Download Free, Lesson One

Four Lesson Exercise Book and 50 minute Cd recording = $12.95 + $3.95 shipping

A "Call and Response", follow-the-leader, audio recording and text which enables the
beginning trumpeter to determine whether or not he is playing the correct tone. The
instructor continually reminds the neophyte, regarding essential matters, as they play together.
"The next best thing to having a "live" competent teacher at your side!". Developed especially
for the public school trumpet student who does not have access to a private tutor. It is equally
effective with adult beginners as a "home-teaching" tutor.

Preface - To The Teacher One of the great problems confronting the beginning trumpeter,
when he leaves his teacher and goes home to practice, is that of knowing whether or not he is playing
the correct tone, according to the written note. With the GRIFTON SCHOOL AUDIO TEACHER, much
insecurity and bewilderment is eliminated. The GRIFTON SCHOOL AUDIO TEACHER is a programmed,
graduated tutor which enables the child to read and play instantly. Fingering, note names, breathing,
tonguing, and other fundamental techniques are stressed when appropriate. Crutches, such as fingerings
and written note names, are gradually deleted so that the student should not become dependent upon them.

Daily use of the GRIFTON SCHOOL AUDIO TEACHER will:

The teacher should become quite familiar with the GRIFTON AUDIO RECORDING before issuing it to the students.
Furthermore, you should play the CD for the students during the FIRST lesson, in order to be certain
that each student understands the methodology. It will be beneficial to your students if you reinforce
the terminology used in the recording. Typically, the teacher will find that the first lesson can be
mastered during the first week, while two weeks should be sufficient for LESSONS TWO and THREE. LESSON
FOUR should be used as a warm-up routine, DAILY, and before each lesson! Assignments should be made
concurrently in a conventional method book of your choice - after LESSON ONE has been mastered.And
finally, I recommend that you play Lesson Four as a daily warm-up. Long after you decide that you no
longer need the book and cd! (grin!)

THE FIVE MYTHS OF TRUMPET PLAYING
extracted from SAIL THE SEVEN C's

MYTH #1 Only special freaks can play in the high register. Don't waste precious time trying to
duplicate their efforts. There are plenty of notes below high C upon which to devote your time and effort.

FACT: Nearly any player can dramatically improve his or her high register. What is needed is the
desire to do so, and a dedicated, systematic approach. The high register will not succumb to the casual player.

MYTH #2 If I could find just the right mouthpiece, I too could be a high note artist.

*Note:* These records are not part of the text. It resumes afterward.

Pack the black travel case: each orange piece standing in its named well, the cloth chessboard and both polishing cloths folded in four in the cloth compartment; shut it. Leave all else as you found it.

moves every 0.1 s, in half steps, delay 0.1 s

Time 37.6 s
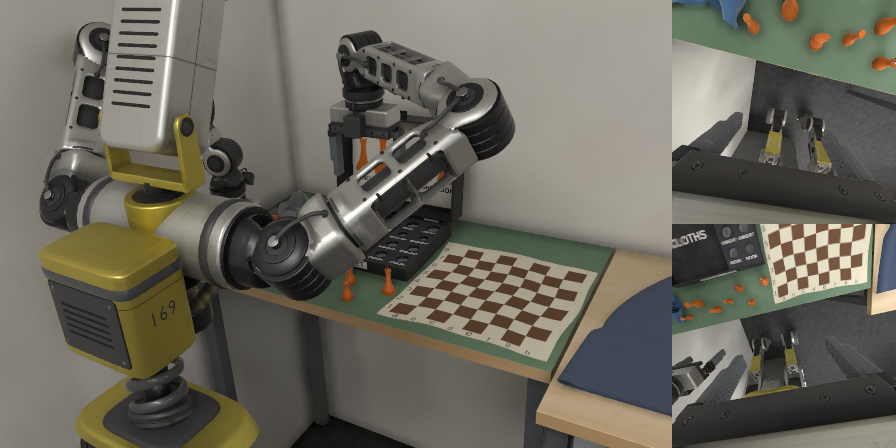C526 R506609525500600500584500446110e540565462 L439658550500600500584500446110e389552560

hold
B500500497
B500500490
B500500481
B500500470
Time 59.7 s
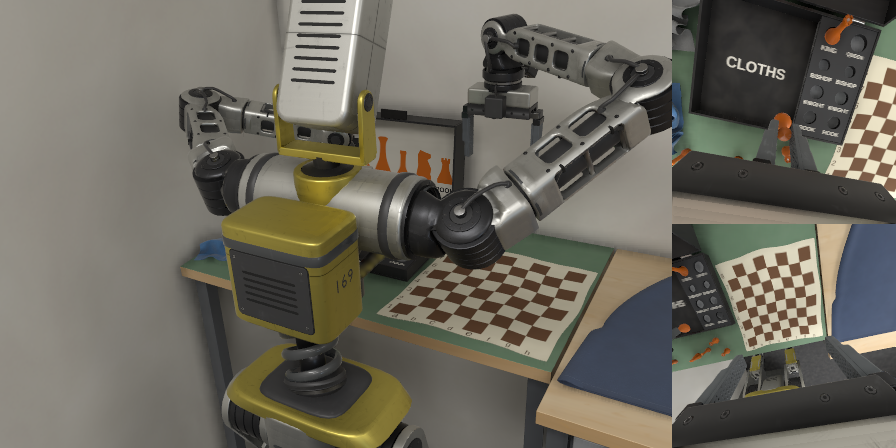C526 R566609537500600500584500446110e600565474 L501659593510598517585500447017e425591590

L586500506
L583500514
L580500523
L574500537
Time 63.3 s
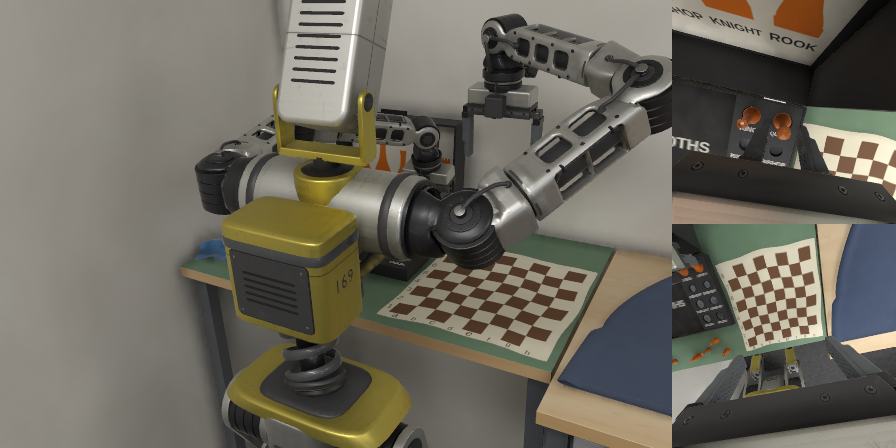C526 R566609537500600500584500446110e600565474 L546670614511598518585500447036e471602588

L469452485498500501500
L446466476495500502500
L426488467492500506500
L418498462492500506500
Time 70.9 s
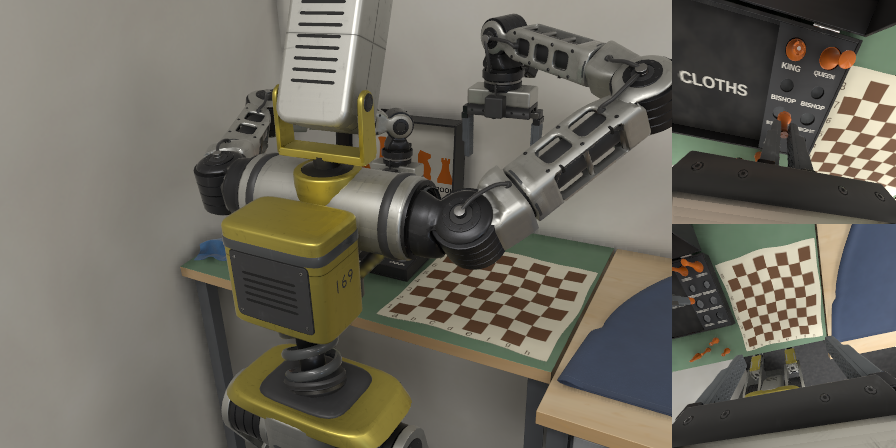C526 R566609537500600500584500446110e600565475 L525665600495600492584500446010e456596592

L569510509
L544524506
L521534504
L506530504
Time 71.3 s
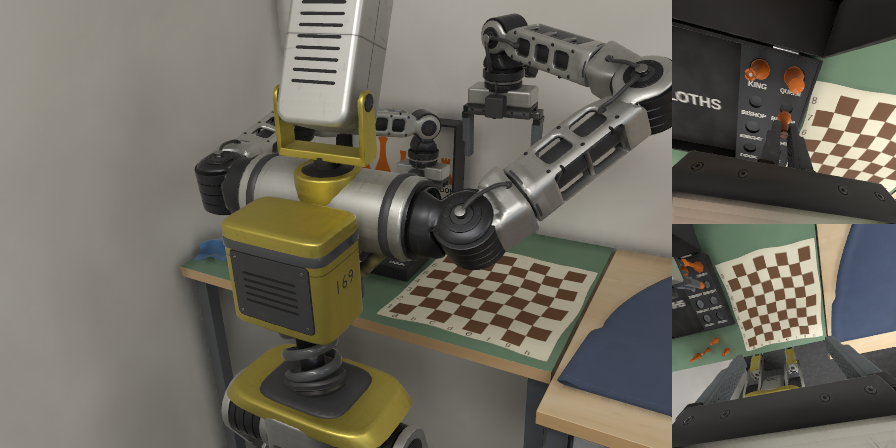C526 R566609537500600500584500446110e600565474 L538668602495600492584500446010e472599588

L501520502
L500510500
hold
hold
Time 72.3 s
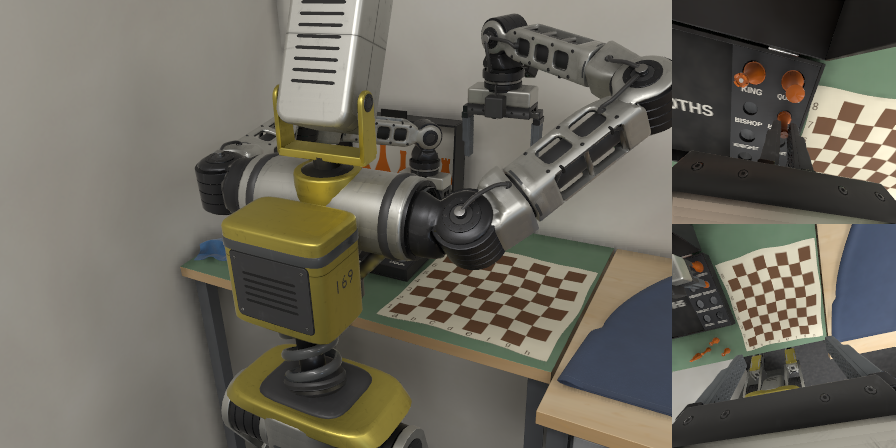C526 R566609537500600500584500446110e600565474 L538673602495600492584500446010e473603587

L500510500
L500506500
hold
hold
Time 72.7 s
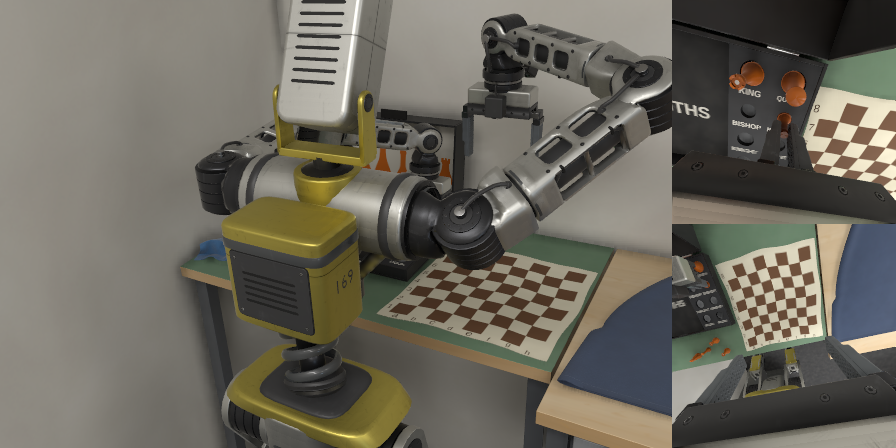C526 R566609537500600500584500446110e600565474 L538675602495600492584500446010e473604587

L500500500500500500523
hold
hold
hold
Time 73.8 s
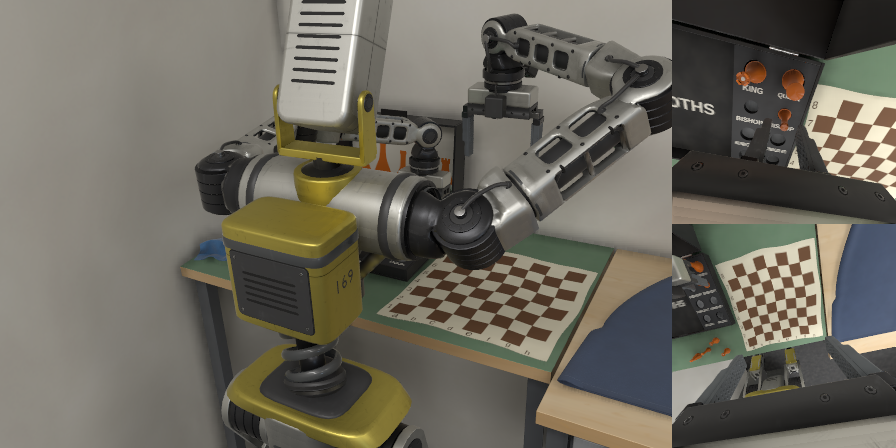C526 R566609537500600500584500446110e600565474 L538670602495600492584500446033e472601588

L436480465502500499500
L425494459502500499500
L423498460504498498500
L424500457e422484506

FACT: There are mouthpieces which facilitate brilliance and intensity of sound. These mouthpieces,
sometimes labeled high velocity, are more "V" shaped as opposed to bowl shaped. Sometimes, usually
at the music store when we are trying mouthpieces, almost any mouthpiece appears to be superior to
the one we are now playing - hence the answer to all our prayers. But pitch is determined by frequency
of vibration of your lip. If you can play a C4 on a Schilke 5a4a, you can also do so on a Bach #1.
Don't get into the drawer full of mouthpieces syndrome. Choose a rim that is comfortable and learn to play it.
I am convinced that a larger cup diameter and a more open throat, which permits a larger airstream,
actually facilitates the development of the high register.

MYTH #3 I need a special trumpet.

FACT: Mouthpiece tapers, varying bores, different bell sizes, and various alloys will alter the
timbre and playing characteristics of an instrument. But the instrument, in fact, has even less to do
with lip vibration, which determines pitch, than does the mouthpiece.

MYTH #4 Playing and practicing in the high (G2 to C5) register will ruin the middle and low registers,
and make my tone brittle and laser-like.

FACT: Not practicing all registers equally will allow one-sidedness to take place. Practicing the
pedal register, especially, will serve to counteract the extreme compression required to perform the high register.

More than likely, a piercing, laser-like sound and a too blatty low register is really the fault of a
too small, too shallow mouthpiece. This combination leads to jambing the mouthpiece for the high tones,
which is sure to elicit the above mentioned complaints.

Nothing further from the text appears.